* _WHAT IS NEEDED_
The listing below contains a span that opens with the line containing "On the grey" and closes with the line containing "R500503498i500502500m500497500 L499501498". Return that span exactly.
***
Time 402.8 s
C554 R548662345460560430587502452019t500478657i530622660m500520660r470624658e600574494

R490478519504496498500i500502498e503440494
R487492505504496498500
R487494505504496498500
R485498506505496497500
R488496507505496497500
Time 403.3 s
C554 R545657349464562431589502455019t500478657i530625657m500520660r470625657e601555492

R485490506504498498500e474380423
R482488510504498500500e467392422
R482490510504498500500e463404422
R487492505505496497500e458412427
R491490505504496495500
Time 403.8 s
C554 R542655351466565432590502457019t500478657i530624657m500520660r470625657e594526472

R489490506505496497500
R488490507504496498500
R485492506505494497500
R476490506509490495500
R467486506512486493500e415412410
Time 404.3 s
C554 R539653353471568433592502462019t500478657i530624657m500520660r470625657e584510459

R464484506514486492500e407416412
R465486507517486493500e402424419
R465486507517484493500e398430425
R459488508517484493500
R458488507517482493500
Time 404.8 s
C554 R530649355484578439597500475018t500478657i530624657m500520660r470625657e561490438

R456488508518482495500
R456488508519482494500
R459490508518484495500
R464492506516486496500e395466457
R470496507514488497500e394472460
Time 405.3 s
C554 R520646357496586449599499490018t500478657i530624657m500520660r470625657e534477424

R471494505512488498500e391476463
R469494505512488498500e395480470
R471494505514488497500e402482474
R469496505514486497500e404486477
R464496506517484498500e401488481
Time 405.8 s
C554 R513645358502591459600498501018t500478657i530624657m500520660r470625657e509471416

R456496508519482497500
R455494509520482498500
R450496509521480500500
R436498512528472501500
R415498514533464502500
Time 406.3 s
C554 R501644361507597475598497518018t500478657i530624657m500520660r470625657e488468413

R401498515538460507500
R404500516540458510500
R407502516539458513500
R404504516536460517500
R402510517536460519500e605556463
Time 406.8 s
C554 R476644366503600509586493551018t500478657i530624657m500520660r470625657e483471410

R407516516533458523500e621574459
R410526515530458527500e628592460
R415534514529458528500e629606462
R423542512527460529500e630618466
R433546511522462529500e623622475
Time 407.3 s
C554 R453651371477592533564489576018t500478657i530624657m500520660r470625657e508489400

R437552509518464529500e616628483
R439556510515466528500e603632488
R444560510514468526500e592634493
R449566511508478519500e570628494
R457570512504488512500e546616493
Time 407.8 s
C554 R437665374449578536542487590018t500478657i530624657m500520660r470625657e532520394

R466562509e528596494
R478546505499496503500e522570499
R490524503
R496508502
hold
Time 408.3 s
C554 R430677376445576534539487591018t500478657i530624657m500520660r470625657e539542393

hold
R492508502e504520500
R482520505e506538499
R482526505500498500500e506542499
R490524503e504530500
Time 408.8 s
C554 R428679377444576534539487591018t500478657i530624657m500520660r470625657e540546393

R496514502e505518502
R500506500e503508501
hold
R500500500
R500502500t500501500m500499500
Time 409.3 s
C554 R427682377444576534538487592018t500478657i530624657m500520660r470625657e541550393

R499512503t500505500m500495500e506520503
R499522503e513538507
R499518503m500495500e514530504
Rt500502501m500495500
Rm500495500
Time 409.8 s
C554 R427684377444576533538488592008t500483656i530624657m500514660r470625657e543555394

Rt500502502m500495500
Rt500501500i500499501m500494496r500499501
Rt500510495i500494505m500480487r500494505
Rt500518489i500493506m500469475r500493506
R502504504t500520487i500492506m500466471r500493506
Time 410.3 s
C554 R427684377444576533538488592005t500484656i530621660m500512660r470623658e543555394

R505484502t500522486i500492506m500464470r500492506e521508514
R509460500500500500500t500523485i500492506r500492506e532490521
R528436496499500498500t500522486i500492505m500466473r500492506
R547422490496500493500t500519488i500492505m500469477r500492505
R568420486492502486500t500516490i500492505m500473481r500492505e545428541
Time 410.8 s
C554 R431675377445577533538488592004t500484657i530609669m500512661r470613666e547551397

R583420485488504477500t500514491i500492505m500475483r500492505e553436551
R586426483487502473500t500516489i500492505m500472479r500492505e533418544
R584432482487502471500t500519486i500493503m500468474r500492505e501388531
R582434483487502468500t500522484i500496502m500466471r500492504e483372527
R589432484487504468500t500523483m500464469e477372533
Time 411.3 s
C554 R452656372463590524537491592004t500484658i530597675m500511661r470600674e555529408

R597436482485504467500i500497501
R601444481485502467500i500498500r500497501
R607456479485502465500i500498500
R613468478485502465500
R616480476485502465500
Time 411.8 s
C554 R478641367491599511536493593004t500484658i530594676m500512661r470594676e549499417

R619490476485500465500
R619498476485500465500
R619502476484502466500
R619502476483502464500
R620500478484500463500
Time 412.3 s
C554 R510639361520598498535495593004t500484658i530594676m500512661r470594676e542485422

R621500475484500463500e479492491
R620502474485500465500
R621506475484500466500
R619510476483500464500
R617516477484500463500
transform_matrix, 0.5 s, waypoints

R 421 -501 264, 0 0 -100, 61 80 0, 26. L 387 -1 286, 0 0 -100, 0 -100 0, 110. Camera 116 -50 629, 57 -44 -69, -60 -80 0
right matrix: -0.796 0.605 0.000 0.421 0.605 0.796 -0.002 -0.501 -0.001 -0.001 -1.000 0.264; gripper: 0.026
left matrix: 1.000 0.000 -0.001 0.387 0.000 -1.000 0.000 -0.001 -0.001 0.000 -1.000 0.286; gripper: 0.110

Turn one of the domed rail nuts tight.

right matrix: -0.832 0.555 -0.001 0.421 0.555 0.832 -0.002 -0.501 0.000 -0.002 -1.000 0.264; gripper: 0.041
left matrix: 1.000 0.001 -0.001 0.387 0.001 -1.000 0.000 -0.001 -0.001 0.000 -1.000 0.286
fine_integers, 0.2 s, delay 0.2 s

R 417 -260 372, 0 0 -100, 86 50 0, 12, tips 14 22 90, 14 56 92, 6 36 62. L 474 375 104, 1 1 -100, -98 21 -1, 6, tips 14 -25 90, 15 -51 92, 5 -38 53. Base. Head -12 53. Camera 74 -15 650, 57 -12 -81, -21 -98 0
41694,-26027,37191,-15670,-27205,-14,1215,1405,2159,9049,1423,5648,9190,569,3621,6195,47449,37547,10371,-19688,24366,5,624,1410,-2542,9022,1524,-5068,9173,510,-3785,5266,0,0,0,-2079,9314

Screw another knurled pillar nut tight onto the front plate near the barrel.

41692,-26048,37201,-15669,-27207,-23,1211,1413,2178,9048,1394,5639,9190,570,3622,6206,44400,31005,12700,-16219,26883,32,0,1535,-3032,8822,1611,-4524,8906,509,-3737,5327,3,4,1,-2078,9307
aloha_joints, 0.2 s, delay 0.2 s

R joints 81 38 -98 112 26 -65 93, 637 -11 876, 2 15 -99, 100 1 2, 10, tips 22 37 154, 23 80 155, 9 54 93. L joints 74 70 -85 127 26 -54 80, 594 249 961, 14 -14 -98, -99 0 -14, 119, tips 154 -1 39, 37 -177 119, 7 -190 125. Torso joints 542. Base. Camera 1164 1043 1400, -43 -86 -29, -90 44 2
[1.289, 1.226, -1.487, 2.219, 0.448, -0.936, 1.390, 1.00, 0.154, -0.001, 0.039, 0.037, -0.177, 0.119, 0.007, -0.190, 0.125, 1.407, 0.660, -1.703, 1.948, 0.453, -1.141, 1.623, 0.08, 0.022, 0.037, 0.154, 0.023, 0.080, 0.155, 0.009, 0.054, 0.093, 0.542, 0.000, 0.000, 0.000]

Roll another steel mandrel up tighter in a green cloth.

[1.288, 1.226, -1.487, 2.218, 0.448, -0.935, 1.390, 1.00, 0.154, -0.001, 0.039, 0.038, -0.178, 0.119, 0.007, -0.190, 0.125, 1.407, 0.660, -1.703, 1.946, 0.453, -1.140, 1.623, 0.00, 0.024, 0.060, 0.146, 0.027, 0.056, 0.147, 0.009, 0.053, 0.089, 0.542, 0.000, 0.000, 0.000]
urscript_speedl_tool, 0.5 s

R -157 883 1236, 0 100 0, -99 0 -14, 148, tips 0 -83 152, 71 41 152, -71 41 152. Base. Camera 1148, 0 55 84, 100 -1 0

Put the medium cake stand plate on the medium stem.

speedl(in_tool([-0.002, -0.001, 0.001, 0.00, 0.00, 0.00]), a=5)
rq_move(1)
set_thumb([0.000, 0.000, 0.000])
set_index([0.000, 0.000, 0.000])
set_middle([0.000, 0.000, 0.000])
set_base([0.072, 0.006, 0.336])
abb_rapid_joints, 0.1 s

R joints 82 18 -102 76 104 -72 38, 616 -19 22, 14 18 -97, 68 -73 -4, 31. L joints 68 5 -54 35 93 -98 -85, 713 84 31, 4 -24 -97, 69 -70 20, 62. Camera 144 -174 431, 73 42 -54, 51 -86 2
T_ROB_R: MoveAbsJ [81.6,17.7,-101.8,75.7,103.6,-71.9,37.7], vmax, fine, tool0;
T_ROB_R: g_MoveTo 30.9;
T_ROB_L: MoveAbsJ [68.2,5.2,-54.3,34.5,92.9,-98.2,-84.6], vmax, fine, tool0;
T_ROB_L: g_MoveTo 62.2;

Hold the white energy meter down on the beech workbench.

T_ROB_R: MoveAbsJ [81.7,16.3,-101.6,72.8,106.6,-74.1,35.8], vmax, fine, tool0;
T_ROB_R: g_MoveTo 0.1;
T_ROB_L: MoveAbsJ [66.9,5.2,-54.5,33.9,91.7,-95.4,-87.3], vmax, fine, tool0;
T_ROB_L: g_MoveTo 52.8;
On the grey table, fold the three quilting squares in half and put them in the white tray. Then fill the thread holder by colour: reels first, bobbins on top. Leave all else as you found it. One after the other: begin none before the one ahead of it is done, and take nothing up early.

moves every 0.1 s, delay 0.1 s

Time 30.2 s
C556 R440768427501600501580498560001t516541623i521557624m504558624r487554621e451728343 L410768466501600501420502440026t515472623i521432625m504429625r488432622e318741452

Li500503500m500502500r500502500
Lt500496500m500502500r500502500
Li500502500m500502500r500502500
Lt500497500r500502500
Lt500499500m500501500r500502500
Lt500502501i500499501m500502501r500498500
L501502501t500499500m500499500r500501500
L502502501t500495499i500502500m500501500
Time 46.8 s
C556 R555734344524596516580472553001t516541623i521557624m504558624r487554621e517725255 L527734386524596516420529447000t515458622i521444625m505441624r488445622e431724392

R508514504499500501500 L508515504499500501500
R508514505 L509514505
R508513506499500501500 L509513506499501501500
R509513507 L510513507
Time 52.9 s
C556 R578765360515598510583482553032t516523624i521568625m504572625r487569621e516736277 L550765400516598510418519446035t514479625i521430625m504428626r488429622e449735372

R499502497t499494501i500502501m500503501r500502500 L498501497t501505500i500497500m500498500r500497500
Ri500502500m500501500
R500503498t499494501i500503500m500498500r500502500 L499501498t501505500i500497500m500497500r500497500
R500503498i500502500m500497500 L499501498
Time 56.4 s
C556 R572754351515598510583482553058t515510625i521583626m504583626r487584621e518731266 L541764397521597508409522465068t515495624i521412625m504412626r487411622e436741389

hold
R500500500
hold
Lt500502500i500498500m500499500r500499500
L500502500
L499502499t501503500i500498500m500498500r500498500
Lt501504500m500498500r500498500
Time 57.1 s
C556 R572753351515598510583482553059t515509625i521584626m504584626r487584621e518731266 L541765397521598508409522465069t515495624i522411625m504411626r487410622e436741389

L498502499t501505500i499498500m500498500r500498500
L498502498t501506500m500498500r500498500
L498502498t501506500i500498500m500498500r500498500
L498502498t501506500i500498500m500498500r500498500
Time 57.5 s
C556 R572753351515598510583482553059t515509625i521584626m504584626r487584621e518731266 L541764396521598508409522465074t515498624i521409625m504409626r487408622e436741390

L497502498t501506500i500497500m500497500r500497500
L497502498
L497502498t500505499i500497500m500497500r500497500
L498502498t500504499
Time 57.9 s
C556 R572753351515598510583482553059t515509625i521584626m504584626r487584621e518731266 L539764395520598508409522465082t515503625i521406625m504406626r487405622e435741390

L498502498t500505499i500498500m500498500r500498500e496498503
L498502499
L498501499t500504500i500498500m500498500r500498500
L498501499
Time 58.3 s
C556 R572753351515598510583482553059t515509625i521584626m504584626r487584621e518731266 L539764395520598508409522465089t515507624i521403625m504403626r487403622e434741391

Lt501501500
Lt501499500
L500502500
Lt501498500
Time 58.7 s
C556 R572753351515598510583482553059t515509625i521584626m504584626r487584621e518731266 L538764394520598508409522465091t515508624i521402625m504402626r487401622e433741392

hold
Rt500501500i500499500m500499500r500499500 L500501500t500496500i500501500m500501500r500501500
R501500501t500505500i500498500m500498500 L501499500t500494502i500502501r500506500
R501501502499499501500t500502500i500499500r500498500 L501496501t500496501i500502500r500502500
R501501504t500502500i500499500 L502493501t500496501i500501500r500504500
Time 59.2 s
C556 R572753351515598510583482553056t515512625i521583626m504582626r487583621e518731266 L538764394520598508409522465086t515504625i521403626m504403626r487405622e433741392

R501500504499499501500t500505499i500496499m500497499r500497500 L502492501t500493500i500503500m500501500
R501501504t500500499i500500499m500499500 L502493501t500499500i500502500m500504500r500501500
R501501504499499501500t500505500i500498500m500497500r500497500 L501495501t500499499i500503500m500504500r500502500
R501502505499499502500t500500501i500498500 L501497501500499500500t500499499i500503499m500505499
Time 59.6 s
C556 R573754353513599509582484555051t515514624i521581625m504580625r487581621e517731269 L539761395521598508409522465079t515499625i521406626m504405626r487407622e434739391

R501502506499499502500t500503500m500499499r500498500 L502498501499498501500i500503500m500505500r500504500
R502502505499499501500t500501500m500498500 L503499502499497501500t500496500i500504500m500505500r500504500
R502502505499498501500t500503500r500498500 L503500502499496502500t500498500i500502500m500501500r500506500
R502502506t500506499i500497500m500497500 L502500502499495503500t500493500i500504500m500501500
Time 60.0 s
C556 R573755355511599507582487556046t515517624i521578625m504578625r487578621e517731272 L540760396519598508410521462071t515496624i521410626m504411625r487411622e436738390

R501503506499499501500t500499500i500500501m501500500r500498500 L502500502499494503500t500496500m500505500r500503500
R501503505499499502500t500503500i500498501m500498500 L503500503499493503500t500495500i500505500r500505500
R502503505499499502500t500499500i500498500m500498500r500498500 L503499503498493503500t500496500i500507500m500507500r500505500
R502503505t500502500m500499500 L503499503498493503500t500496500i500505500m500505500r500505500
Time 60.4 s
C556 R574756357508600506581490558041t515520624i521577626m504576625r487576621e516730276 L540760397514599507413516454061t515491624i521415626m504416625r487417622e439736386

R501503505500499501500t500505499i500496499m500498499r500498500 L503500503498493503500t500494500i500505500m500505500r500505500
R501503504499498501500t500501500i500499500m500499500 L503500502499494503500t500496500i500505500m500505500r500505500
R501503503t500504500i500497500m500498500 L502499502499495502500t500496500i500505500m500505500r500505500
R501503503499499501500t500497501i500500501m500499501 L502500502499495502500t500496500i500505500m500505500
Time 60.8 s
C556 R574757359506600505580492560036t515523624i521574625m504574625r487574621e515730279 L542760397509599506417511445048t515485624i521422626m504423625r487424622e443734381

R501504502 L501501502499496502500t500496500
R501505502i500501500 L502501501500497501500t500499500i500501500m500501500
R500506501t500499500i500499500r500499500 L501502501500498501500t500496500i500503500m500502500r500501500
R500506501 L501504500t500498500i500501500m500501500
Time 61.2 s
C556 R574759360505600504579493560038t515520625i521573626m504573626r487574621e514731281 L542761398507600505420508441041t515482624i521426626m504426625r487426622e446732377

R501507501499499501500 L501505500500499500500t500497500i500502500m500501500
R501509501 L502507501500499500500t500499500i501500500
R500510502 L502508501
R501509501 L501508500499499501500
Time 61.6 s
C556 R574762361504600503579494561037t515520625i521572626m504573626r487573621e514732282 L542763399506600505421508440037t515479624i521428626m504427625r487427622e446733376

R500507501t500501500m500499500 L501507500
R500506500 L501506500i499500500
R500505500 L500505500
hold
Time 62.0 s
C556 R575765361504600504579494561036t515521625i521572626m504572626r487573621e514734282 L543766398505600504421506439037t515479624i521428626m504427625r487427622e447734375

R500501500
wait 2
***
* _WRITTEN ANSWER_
On the grey table, fold the three quilting squares in half and put them in the white tray. Then fill the thread holder by colour: reels first, bobbins on top. Leave all else as you found it. One after the other: begin none before the one ahead of it is done, and take nothing up early.

moves every 0.1 s, delay 0.1 s

Time 30.2 s
C556 R440768427501600501580498560001t516541623i521557624m504558624r487554621e451728343 L410768466501600501420502440026t515472623i521432625m504429625r488432622e318741452

Li500503500m500502500r500502500
Lt500496500m500502500r500502500
Li500502500m500502500r500502500
Lt500497500r500502500
Lt500499500m500501500r500502500
Lt500502501i500499501m500502501r500498500
L501502501t500499500m500499500r500501500
L502502501t500495499i500502500m500501500
Time 46.8 s
C556 R555734344524596516580472553001t516541623i521557624m504558624r487554621e517725255 L527734386524596516420529447000t515458622i521444625m505441624r488445622e431724392

R508514504499500501500 L508515504499500501500
R508514505 L509514505
R508513506499500501500 L509513506499501501500
R509513507 L510513507
Time 52.9 s
C556 R578765360515598510583482553032t516523624i521568625m504572625r487569621e516736277 L550765400516598510418519446035t514479625i521430625m504428626r488429622e449735372

R499502497t499494501i500502501m500503501r500502500 L498501497t501505500i500497500m500498500r500497500
Ri500502500m500501500
R500503498t499494501i500503500m500498500r500502500 L499501498t501505500i500497500m500497500r500497500
R500503498i500502500m500497500 L499501498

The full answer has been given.